Easy Substitution: Use 1 bag (16 to 20 ounces) frozen green beans, thawed, 2 packages (9 ounces each) frozen green beans, thawed, 2 cans (about 16 ounces each) green beans, drained or about 1 1/2 pounds fresh green beans for this recipe.
Easy Substitution: For Broccoli Casserole, substitute 4 cups cooked broccoli florets for the green beans.
Flavor Variation: For cheese lovers, stir in 1/2 cup shredded Cheddar cheese with the soup. Omit the soy sauce. Sprinkle with an additional 1/4 cup Cheddar cheese when adding the remaining onions.
Flavor Variation: To add a festive touch, stir in 1/4 cup chopped red pepper with the soup.
Flavor Variation: To add crunch, add 1/4 cup toasted sliced almonds to the onion topping.
Flavor Variation: For bacon lovers, add 2 slices bacon, cooked and crumbled, to the bean mixture.
Flavor Variation: For Golden Green Bean Casserole, substitute Campbell's® Condensed Golden Mushroom Soup for the Cream of Mushroom Soup. Omit the soy sauce. Stir in 1/4 cup chopped red pepper with the green beans.

Friday, November 25, 2011

Sausage and Bread Stuffing

1 stick unsalted butter (i used olive oil)
2 pounds good quality white bread (i used dark rye)
4 inner celery ribs, finely diced
2 large carrots, finely diced
1 sweet onion, finely diced
1 pound pork or turkey sausage
2 T chopped sage
2T chopped thyme
3 c. turkey stock or chicken broth
salt and pepper

I added chopped walnuts

1. Preheat oven to 350. If you want extra butter, you can melt it in a pan to later pour over the top. I did not opt for this.
2. Meanwhile, in a large, deep skillet, melt the 1 stick of butter (or heat your olive oil). Add the celery, carrots and onion to the skillet and cook over moderately high heat, stirring occasionally, until softened and just beginning to brown, about 8 minutes. Add the sausage to the skillet in lumps and cook over moderately high heat, breaking it up with a spoon, until lightly browned and cooked through, about 6 minutes. Return the vegetables to the skillet, add the sage and thyme and cook for 1 minute. Add 1 cup of the stock and cook, scraping up any bits stuck to the pan, until nearly evaporated, about 5 minutes.
3. Scrape the sausage mixture into the large bowl and add the toasted bread cubes. (add nuts if you choose to use them). Add the remaining 2 cups of stock and stir until the bread is evenly moistened. Season with salt and pepper. Spread the stuffing in the baking dish and brush with the reserved butter (if you choose).
4. Bake the stuffing in the center of the oven for about 1 hour, until it is heated through and the top is browned and crisp. Let the stuffing stand for 10 minutes before serving.
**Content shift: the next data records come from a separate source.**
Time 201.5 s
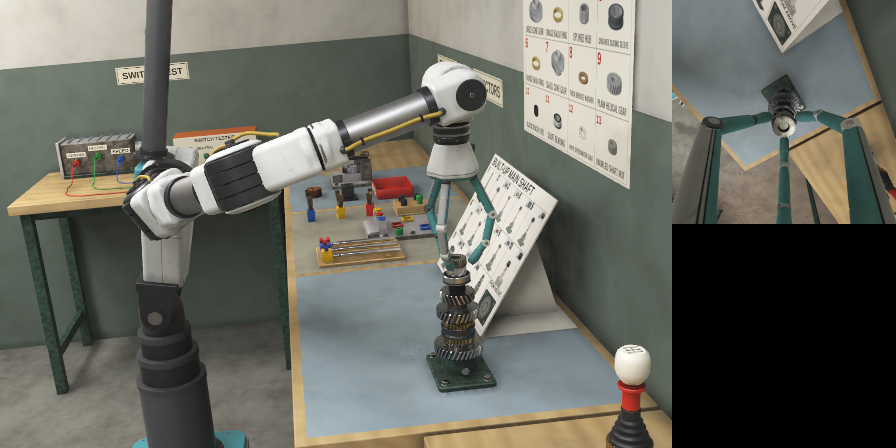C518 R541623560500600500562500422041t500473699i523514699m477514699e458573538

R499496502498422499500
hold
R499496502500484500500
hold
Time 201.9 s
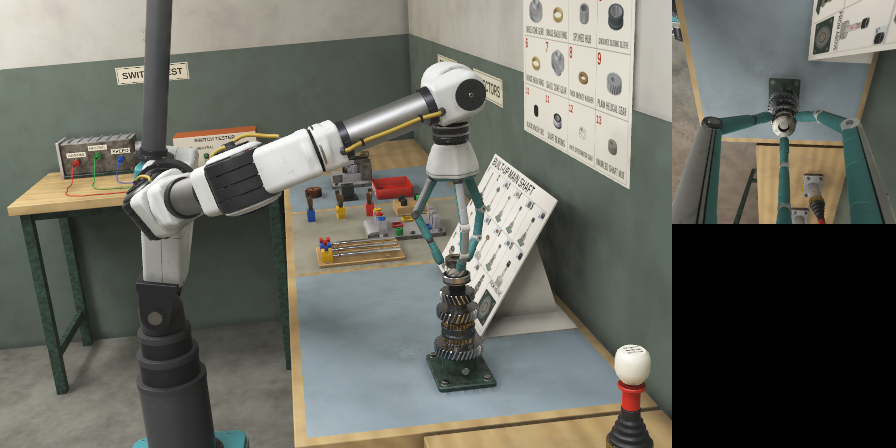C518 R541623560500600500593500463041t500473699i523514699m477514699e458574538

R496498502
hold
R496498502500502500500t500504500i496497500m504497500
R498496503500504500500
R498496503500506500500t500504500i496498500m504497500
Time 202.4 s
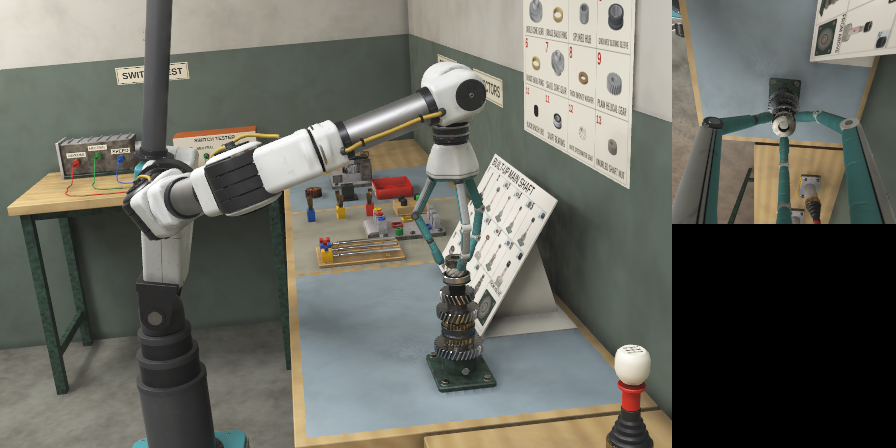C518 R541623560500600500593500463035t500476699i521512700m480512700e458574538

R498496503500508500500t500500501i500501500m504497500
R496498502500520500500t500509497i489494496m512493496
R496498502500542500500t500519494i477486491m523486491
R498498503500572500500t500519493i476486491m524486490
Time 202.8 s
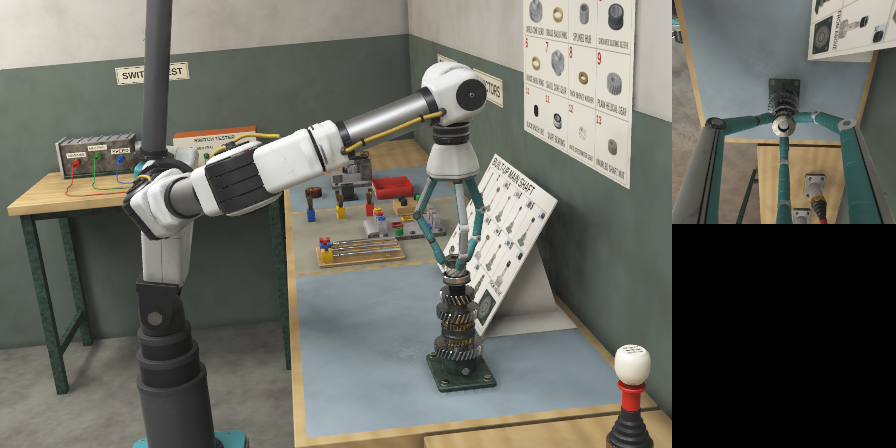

Make ahead: The stuffing can be made through step 3 and refrigerate overnight.

Cranberry Sauce

1 pound fresh cranberries (can be made with frozen)
1 1/2 c. apple juice
1 c. sugar

In a large saucepan, combine the cranberries with the apple juice and sugar. Simmer over low heat until the berries burst and the sauce is jammy, about 20 minutes. Transfer the sauce to a heatproof bowl, let cool, then refrigerate until chilled.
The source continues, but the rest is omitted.